People's Daily Online
December 12, 2006
Beijing is going to boost its power-generating capacity and do more to promote conservation, according to an official plan released yesterday. The plan's goal is to diversify and secure a stable energy supply for the capital city.
"We aim to establish a secure energy-supply system to guarantee a successful Olympic Games and to meet the increasing demand of the city's social and economic growth," said Liu Yinchun, an official with the Beijing Municipal Commission of Development and Reform, at a press meeting yesterday.
According to the Plan for Energy Development and Saving (2006-10), the construction of energy infrastructure will be the municipal government's top priority in the coming years.
To strengthen the city's ring power grid, six more 500-kilovolt transformer substations will be built in the suburbs. The city will also build four more thermal power plants, adding 1.5 million kilowatts of power a year and central heating to cover 25 million square metres of space. A new 90-kilometre thermal power pipe will be built in central Beijing, improving the city's heating system.

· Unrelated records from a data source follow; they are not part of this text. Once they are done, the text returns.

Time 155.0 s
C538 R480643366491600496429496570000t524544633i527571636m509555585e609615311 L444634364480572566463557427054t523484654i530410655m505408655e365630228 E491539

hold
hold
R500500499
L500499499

Several major projects involving liquid natural gas and underground gas and oil deposits will also be completed by 2010. In addition to capacity building, the plan calls for Beijing to become a model of energy-conservation for the whole country by 2010.
Beijing became China's second most energy-consuming city last year after Shanghai, requiring energy equivalent to 55.22 million tons of standard coal. The city's per-capita energy consumption reached 3.6 tons of standard coal during the period, 2.1 times of national average.

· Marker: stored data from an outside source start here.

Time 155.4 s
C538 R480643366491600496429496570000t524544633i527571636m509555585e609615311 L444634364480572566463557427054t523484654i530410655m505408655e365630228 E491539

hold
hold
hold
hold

The plan seeks to limit the city's energy consumption to 65 million tons of standard coal by 2010.
The plan also calls on the city to reform its energy structure by increasing the share of high-quality energy sources like electricity, natural gas and renewable energy in the city's overall energy supply.
The plan says 70 per cent of the total energy consumed will come from high-quality sources, compared with the current 57 per cent. The plan also places a greater emphasis on renewable energy sources, like geothermal, solar, biomass and wind energy.

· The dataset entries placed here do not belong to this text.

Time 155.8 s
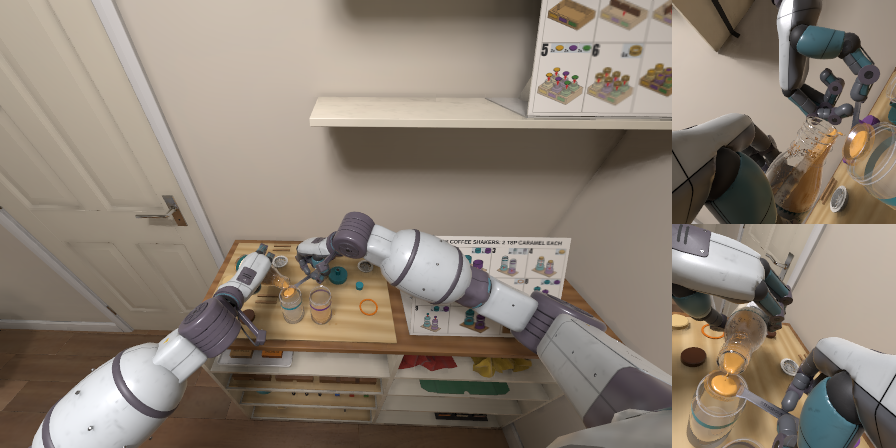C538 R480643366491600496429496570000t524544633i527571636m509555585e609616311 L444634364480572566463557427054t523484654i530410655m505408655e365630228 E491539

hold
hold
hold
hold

By 2010, renewable energy is expected to account for 4 per cent of all the energy consumed in Beijing, compared with the present 1 per cent. Heat from renewable sources will cover 40 million square metres, 6 per cent of the city's total heating area.
Liu said Beijing was dedicated to reducing energy consumption and had shown progress in doing so in recent years. Beijing consumed 0.8 tons of standard coal per 10,000 yuan (US$1,250) of GDP last year, representing a drop of 39 per cent from 2000. The new plan calls for this number to drop by 20 per cent from the 2005 figure by 2010.
"We will gradually transform energy-consuming enterprises and eventually eliminate the development of major energy-consuming industries and products," Liu said.